Apesar da extinção da sede própria da Rebio Tinguá e de sua criticada anexação ao recém-criado Núcleo de Gestão Integrada de Petrópolis, que passou a administrar cinco Unidades de Conservação no estado, Travassos, sempre em contato com os servidores do ICMBio, aposta no trabalho dos agentes: "Acredito que eles estejam tentando equacionar e resolver algumas questões pendentes, como a demolição de áreas que já tem decisão judicial ou a questão do monitoramento de possíveis impactos em Miguel Pereira, onde há muitas fazendas e pode ter fogo", diz.

Gestão democrática

Em seu despacho, o procurador Júlio Araújo Júnior determina que a demarcação da Rebio Tinguá seja uma oportunidade para fortalecer a gestão democrática da Reserva, sobretudo com a participação das populações do seu entorno: "O projeto deverá ser executado com vistas a criar um vínculo com a população local. Uma vez demarcada a Reserva e colocados os marcos e placas indicativas, deverá haver uma constante renovação e revisão destes, segundo as necessidades de readequação", diz.
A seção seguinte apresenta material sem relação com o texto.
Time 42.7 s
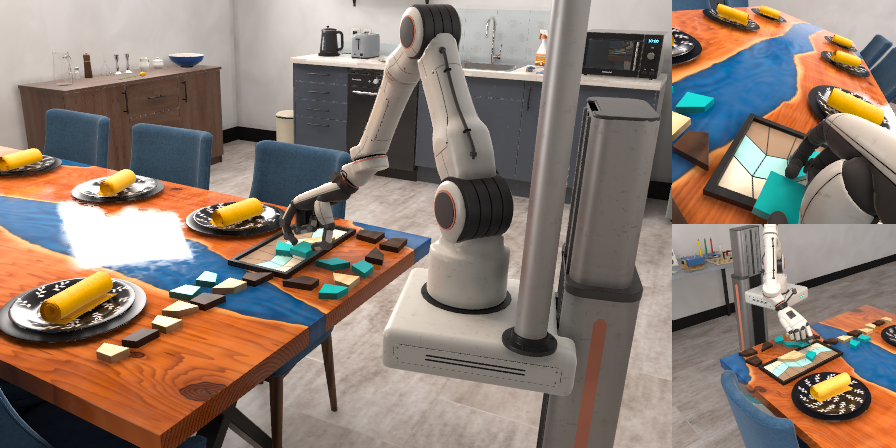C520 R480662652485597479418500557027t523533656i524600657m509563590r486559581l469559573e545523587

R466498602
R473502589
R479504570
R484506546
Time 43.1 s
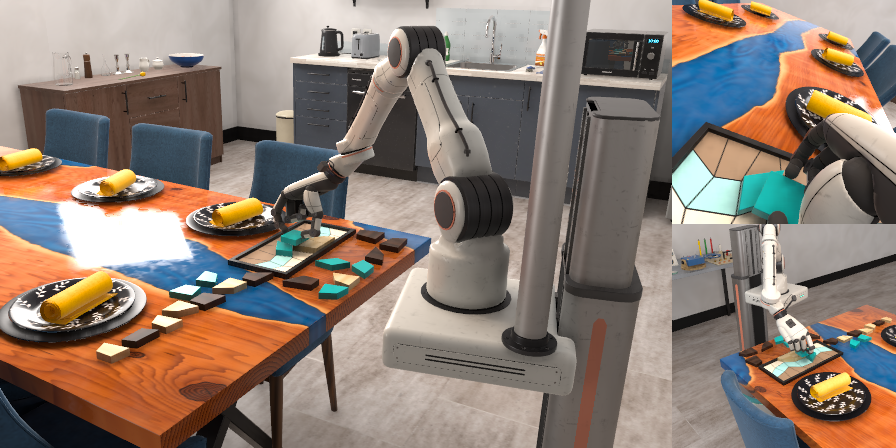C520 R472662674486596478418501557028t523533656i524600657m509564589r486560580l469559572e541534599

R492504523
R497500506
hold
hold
Conhecedor da situação das Unidades de Conservação em todo o Brasil, o advogado ambiental Rogério Rocco ressalta que a gestão de uma Reserva Biológica envolve interesses de grupos distintos e específicos e intervêm no regime de uso de propriedade e na economia local: "A política de conservação precisa ter espaços que permitam o envolvimento de todos os atores que operam no território para que eles possam exercer suas interlocuções e defender seus interesses e também possam compartilhar expectativas de conservação ou de uso dos recursos ambientais. Ou seja, se há uma diversidade de atores com seus interesses próprios, é importante que haja um processo permanente de participação desde a criação da Unidade até sua gestão. Isso é fundamental".

O contexto que cerca Tinguá, diz Rocco, é delicado e demanda uma gestão democrática: "A Rebio Tinguá envolve uma área de alta disputa pelo território que é a Baixada Fluminense e parte da Região Serrana. Tem recursos ambientais que atraem interesses de caçadores, de palmiteiros e outros que buscam ganhos rápidos com a extração irregular da natureza em uma categoria de Unidade que, pela lei, não permite nada, nem visitação", diz.
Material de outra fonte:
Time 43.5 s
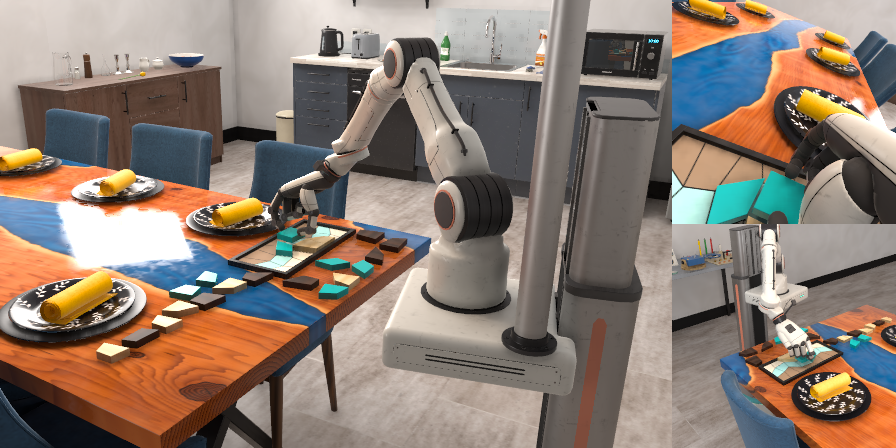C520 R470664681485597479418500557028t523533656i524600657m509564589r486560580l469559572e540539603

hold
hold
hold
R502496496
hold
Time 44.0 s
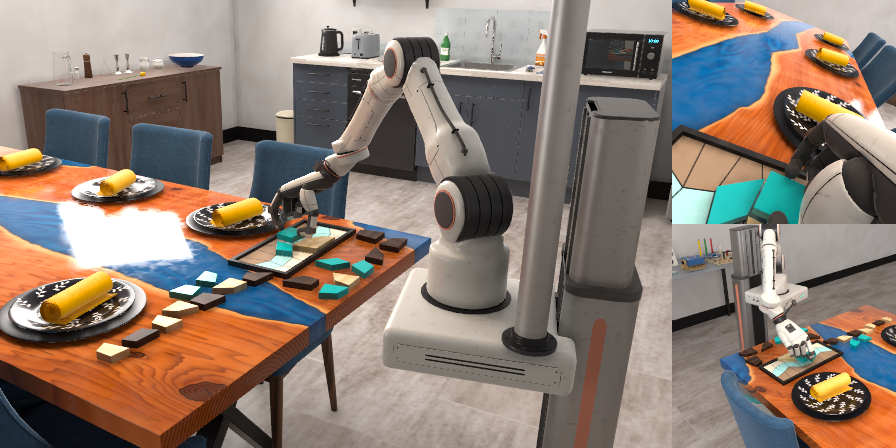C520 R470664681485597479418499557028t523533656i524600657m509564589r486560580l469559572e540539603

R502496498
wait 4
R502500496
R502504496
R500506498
O problema da visitação irregular, diz o ambientalista, é outro que pode e deve ser gerido de forma inteligente: "A Reserva é demandada para visitação nos finais de semana nos balneários de Xerém e Nova Iguaçu, onde há piscinões e rios que as pessoas usam, em desacordo com aquilo que o regulamento estabelece. Então, tudo isso precisa fazer parte de uma agenda permanente de diálogos, de acertos e de administração desses conflitos. Tinguá, em particular, é uma Unidade com um nível grande de conflitos".

Solicitada pelo Regional por diversas vezes, a assessoria de imprensa do ICMBio não informou quais providências o Instituto está tomando em relação à demarcação e à determinação do MPF.